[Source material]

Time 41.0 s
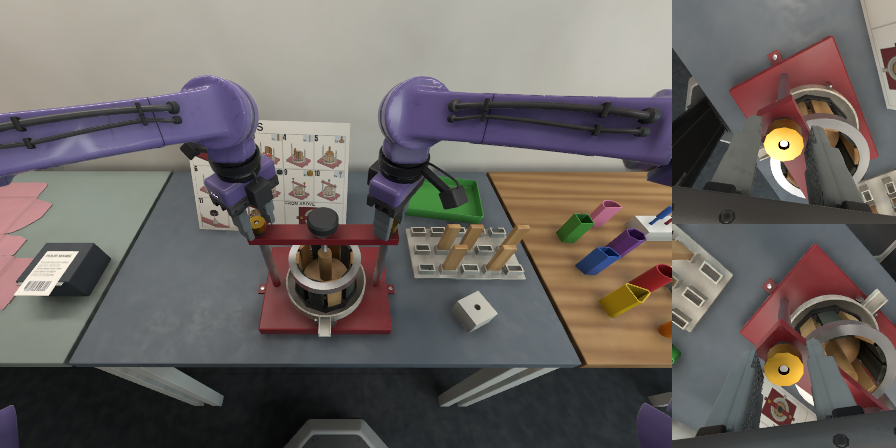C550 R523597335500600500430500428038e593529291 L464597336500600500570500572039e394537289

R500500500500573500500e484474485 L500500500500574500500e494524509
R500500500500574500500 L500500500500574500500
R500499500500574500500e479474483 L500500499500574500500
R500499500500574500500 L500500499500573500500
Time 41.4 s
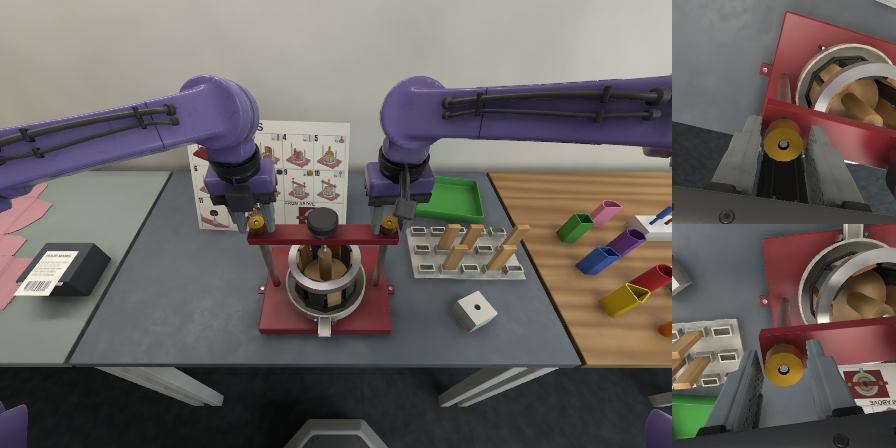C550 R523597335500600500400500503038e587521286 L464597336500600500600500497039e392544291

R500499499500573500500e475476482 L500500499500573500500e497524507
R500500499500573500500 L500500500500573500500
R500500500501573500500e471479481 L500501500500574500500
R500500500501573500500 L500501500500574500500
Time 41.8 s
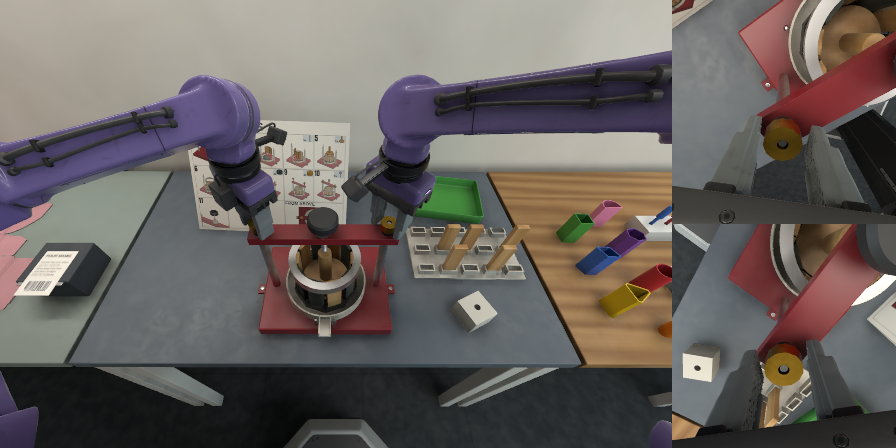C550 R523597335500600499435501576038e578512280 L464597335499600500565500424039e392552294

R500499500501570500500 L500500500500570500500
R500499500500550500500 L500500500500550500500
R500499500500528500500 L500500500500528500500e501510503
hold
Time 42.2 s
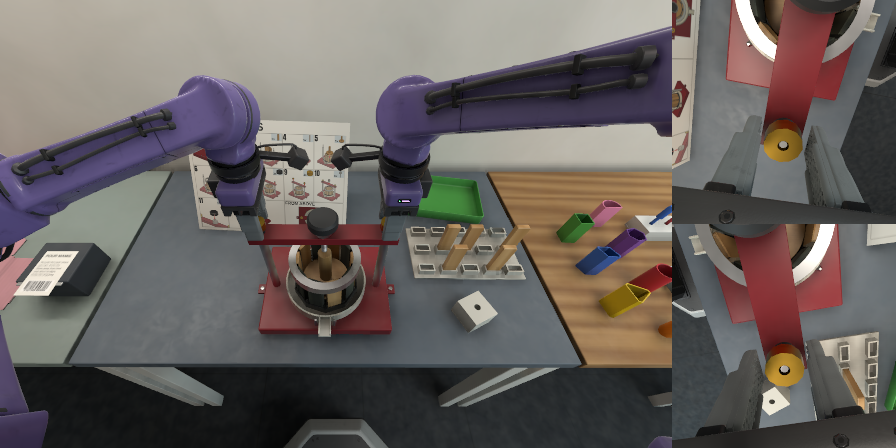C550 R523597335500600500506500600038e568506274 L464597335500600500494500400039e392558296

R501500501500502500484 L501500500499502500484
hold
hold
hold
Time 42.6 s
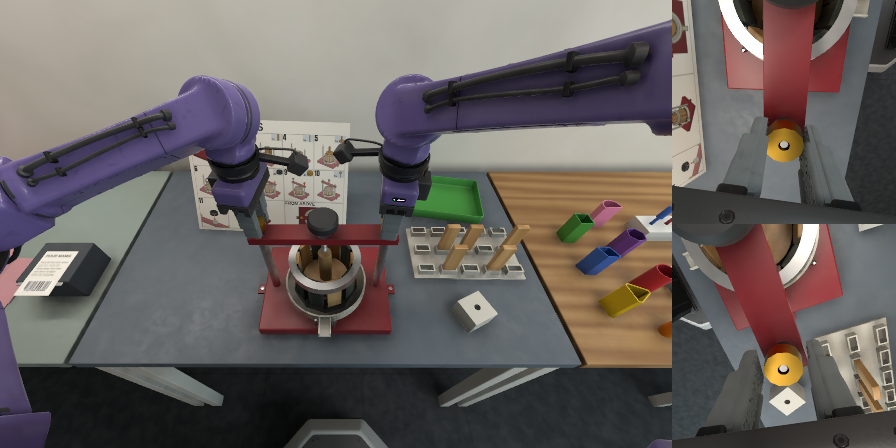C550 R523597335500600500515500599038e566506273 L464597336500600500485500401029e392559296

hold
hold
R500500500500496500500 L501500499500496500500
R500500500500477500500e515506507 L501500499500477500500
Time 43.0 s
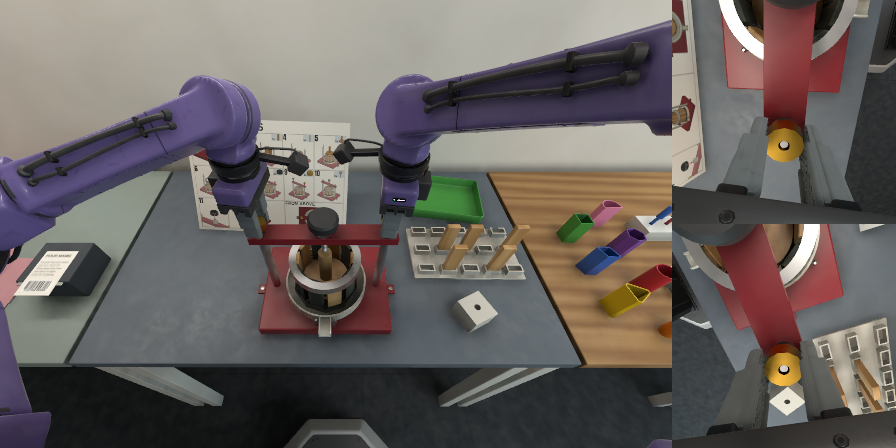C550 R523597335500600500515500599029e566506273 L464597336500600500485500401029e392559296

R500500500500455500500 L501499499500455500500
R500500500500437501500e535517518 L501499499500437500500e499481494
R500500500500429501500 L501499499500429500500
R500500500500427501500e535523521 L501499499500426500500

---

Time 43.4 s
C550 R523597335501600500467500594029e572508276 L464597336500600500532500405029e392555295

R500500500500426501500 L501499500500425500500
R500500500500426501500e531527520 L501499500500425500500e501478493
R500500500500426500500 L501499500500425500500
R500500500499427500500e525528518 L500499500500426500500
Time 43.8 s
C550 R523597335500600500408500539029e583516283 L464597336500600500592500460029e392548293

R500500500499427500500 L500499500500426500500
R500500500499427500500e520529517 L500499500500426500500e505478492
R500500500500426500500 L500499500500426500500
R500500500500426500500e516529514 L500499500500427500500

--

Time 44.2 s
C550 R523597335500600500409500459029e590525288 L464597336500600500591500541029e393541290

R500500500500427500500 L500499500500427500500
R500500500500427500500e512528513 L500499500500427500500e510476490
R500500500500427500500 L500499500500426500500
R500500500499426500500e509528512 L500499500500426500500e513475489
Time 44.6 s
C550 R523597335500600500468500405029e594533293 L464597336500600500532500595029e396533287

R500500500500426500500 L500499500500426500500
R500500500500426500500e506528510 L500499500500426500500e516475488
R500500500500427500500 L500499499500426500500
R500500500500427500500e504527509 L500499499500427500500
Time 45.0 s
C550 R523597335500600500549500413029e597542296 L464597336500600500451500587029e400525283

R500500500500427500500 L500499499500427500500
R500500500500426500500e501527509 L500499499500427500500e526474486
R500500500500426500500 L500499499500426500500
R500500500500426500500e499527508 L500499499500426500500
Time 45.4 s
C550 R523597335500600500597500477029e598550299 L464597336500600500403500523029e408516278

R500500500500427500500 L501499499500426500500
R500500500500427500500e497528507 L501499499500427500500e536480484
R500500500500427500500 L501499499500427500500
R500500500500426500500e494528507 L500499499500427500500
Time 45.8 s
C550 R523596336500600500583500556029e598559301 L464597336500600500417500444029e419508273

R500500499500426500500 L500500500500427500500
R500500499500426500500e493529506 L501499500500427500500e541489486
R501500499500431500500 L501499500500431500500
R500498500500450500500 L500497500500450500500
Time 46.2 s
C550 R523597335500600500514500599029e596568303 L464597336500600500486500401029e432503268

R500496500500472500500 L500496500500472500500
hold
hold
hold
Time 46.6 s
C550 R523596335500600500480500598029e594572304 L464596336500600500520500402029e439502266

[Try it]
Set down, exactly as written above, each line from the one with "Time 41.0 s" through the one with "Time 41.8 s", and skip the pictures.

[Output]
Time 41.0 s
C550 R523597335500600500430500428038e593529291 L464597336500600500570500572039e394537289

R500500500500573500500e484474485 L500500500500574500500e494524509
R500500500500574500500 L500500500500574500500
R500499500500574500500e479474483 L500500499500574500500
R500499500500574500500 L500500499500573500500
Time 41.4 s
C550 R523597335500600500400500503038e587521286 L464597336500600500600500497039e392544291

R500499499500573500500e475476482 L500500499500573500500e497524507
R500500499500573500500 L500500500500573500500
R500500500501573500500e471479481 L500501500500574500500
R500500500501573500500 L500501500500574500500
Time 41.8 s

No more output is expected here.